エフィはC.C.と和解し、彼の作ってくれた曲で、ローカル・レーベルからレコードデビューを果たす。「ワンナイト・オンリー」というこの曲は、バラードの名曲で、徐々に人気が出始める。ところが、このレコードを入手したカーティスは、これを軽い内容の歌にアレンジし、ディーナの新曲として発売してしまう。

ディスコ調にアレンジされた「ワンナイト・オンリー」は大ヒットし、カーティスはご満悦だった。しかし、ディーナは疲れており、クレオパトラに出演したくないと言い出す。苛立ったカーティスは、ひどいことを言って彼女を傷つけ、勝手なことをしないよう釘を刺す。ずっと我慢してきたディーナは、カーティスと一緒にいることに疲れていく。

そんなある日、ディーナはカーティスのオフィスで、エフィのレコードを見つける。何も知らなかったディーナは、泣きながらエフィに電話をかけ、大切な曲を奪ってしまったことを謝罪する。

マーティやC.C.たちは、有能な弁護士を雇ってレインボー・レコードに乗り込み、カーティスに盗作の件を訴える。カーティスは強気の対応をしていたが、彼らは確かな証拠を握っていた。ディーナがカーティスを裏切り、極秘の内部情報を漏らしていたのだ。この交渉により、「ワンナイト・オンリー」は、エフィの曲として改めてレコード発売されることになる。もし、エフィの邪魔をしたら、今度こそ厳しい法的処置を取ると脅され、さすがのカーティスも引き下がる。

ディーナは、改めてエフィに謝罪し、彼女と和解する。その時、エフィは初めて、9歳になる娘がいることを告白する。全てを知ったディーナは、カーティスとの離婚を決意し、家を出る。そして、カーティスの周りには誰もいなくなる。

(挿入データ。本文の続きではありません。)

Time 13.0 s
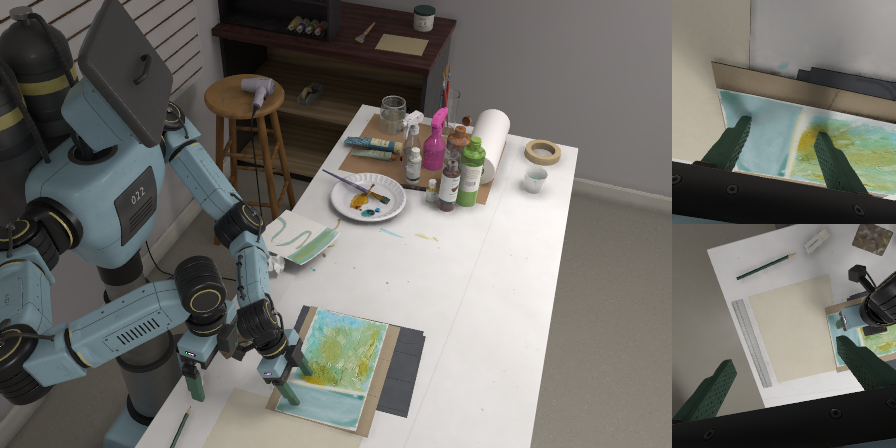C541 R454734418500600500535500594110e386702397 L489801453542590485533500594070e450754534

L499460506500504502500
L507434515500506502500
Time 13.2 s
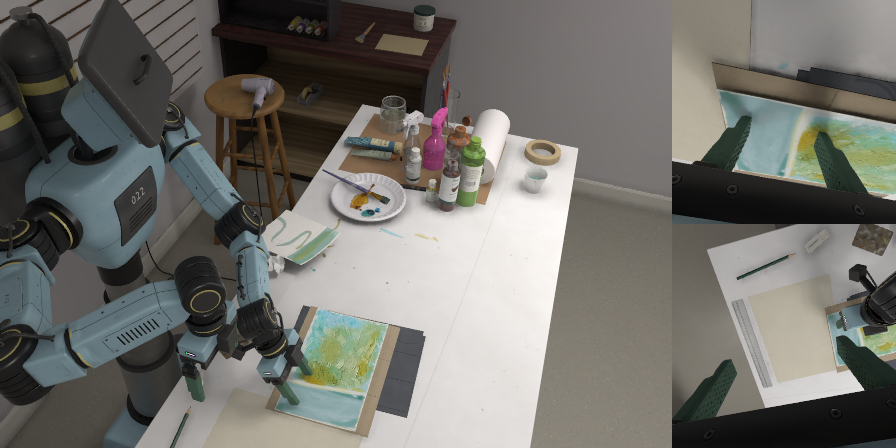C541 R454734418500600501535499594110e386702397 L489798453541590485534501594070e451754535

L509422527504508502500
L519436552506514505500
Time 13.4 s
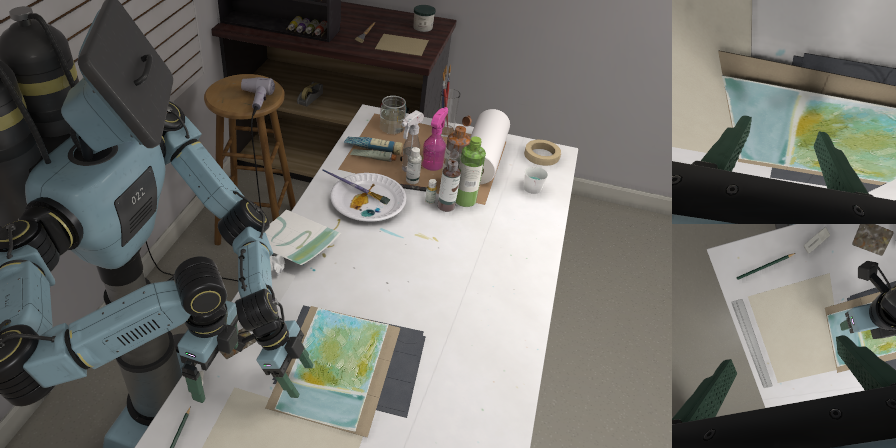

ザ・ドリームズは解散することになり、故郷のデトロイトで解散コンサートが開かれる。コンサートの終わりに、ディーナはステージ上にエフィを呼び、もうひとりのメンバーとして観客に紹介する。そして、ザ・ドリームズは、4人で感動のフィナーレを迎える。客席では、エフィの娘が、母親の晴れ舞台を見ていた。カーティスは、その子が自分の娘であることに気づき、言葉を失う。